The Politics of Islam in the Sahel


Book Description

‘Ideologies need enemies to thrive, religion does not’. Using the Sahel as a source of five comparative case studies, this volume aims to engage in the painstaking task of disentangling Islam from the political ideologies that have issued from its theologies to fight for governmental power and the transformation of society. While these ideologies tap into sources of religious legitimacy, the author shows that they are fundamentally secular or temporal enterprises, defined by confrontation with other political ideologies–both progressive and liberal–within the arena of nation states. Their objectives are the same as these other ideologies, i.e., to harness political power for changing national societies, and they resort to various methods of persuasion, until they break down into violence. The two driving questions of the book are, whence come these ideologies, and why do they–sometimes–result in violence? Ideologies of Salafi radicalism are at work in the five countries of the Sahel region, Burkina Faso, Mali, Niger, (Northern) Nigeria and Senegal, but violence has broken out only in Mali and Northern Nigeria. Using a theoretical framework of ideological development and methods of historical analysis, Idrissa traces the emergence of Salafi radicalism in each of these countries as a spark ignited by the shock between concurrent processes of Islamization and colonization in the 1940s.

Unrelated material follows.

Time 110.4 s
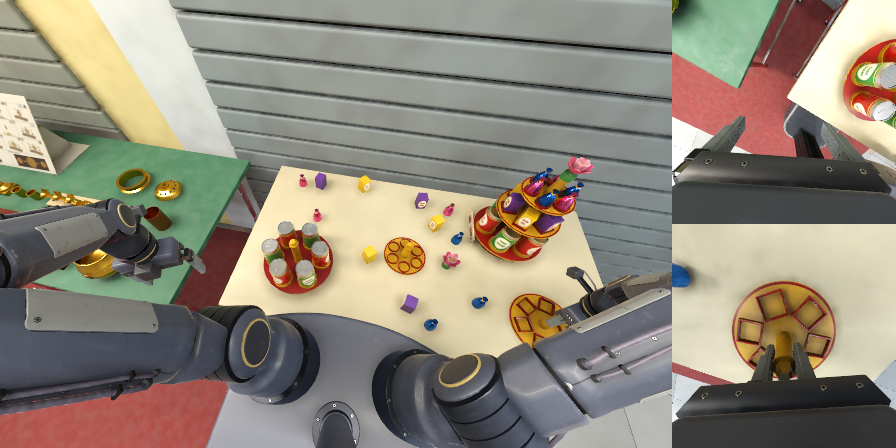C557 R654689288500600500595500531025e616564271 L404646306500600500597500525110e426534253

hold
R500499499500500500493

However, while the spark eventually ignited a blaze in Mali and Nigeria, it has only led to milder political heat in Niger and Senegal and has had no burning effect at all in Burkina Faso. By meticulously examining the development of Salafi radicalism ideologies over time in connection with developments in national politics in each of the countries, Idrissa arrives at compelling conclusions about these divergent outcomes. Given the many similarities between the countries studied, these divergences show, in particular, that history, the behaviour of state leaders and national sociologies matter–against assumptions of ‘natural’ contradictions between religion (Islam) and secularism or democracy. This volume offers a new perspective in discussions on ideology, which remains–as is shown here–the independent variable of many key contemporary political processes, either hidden in plain sight or disguised in a religious garb.